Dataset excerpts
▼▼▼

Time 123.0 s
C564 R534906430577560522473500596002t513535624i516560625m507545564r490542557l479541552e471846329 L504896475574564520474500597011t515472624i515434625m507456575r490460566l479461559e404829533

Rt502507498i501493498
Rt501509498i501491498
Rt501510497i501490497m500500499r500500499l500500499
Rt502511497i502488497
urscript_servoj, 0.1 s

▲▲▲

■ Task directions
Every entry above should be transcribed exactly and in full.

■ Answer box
Time 123.0 s
C564 R534906430577560522473500596002t513535624i516560625m507545564r490542557l479541552e471846329 L504896475574564520474500597011t515472624i515434625m507456575r490460566l479461559e404829533

Rt502507498i501493498
Rt501509498i501491498
Rt501510497i501490497m500500499r500500499l500500499
Rt502511497i502488497
urscript_servoj, 0.1 s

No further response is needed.